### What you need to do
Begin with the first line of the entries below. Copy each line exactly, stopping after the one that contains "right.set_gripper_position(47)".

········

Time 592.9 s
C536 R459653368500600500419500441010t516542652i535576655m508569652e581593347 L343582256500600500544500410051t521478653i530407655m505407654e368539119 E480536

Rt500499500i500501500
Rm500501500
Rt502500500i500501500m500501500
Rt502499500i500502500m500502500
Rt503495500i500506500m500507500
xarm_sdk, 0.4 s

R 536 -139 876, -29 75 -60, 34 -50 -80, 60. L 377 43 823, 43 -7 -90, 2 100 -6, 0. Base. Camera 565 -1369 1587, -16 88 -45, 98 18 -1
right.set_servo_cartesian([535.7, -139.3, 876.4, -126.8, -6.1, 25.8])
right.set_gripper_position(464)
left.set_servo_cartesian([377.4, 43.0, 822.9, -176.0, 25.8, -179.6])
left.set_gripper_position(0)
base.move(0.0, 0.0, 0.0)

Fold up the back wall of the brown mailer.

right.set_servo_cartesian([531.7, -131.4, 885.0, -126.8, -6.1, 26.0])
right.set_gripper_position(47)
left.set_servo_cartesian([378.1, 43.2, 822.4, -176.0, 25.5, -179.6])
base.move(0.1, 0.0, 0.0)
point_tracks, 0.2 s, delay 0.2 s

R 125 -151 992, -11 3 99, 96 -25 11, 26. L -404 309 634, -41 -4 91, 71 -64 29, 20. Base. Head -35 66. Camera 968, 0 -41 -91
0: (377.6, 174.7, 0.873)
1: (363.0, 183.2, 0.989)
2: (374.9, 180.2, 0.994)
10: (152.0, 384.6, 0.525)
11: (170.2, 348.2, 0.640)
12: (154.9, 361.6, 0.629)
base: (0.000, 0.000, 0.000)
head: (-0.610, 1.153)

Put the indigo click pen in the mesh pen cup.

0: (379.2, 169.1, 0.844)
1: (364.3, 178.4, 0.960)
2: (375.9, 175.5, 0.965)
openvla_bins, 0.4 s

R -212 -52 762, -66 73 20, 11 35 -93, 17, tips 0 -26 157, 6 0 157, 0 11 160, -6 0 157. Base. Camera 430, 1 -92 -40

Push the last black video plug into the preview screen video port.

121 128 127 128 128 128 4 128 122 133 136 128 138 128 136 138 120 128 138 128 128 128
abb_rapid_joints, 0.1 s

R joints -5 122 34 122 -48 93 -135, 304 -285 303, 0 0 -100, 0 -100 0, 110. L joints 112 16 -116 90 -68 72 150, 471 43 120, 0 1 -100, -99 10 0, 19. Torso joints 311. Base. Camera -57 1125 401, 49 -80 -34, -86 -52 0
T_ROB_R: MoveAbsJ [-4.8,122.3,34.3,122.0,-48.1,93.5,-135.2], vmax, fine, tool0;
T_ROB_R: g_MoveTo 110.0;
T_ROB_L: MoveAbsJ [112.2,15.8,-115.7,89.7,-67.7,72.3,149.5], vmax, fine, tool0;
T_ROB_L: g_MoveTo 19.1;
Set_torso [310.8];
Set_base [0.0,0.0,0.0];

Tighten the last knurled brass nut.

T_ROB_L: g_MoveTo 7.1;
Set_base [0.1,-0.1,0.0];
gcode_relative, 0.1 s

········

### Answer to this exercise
Time 592.9 s
C536 R459653368500600500419500441010t516542652i535576655m508569652e581593347 L343582256500600500544500410051t521478653i530407655m505407654e368539119 E480536

Rt500499500i500501500
Rm500501500
Rt502500500i500501500m500501500
Rt502499500i500502500m500502500
Rt503495500i500506500m500507500
xarm_sdk, 0.4 s

R 536 -139 876, -29 75 -60, 34 -50 -80, 60. L 377 43 823, 43 -7 -90, 2 100 -6, 0. Base. Camera 565 -1369 1587, -16 88 -45, 98 18 -1
right.set_servo_cartesian([535.7, -139.3, 876.4, -126.8, -6.1, 25.8])
right.set_gripper_position(464)
left.set_servo_cartesian([377.4, 43.0, 822.9, -176.0, 25.8, -179.6])
left.set_gripper_position(0)
base.move(0.0, 0.0, 0.0)

Fold up the back wall of the brown mailer.

right.set_servo_cartesian([531.7, -131.4, 885.0, -126.8, -6.1, 26.0])
right.set_gripper_position(47)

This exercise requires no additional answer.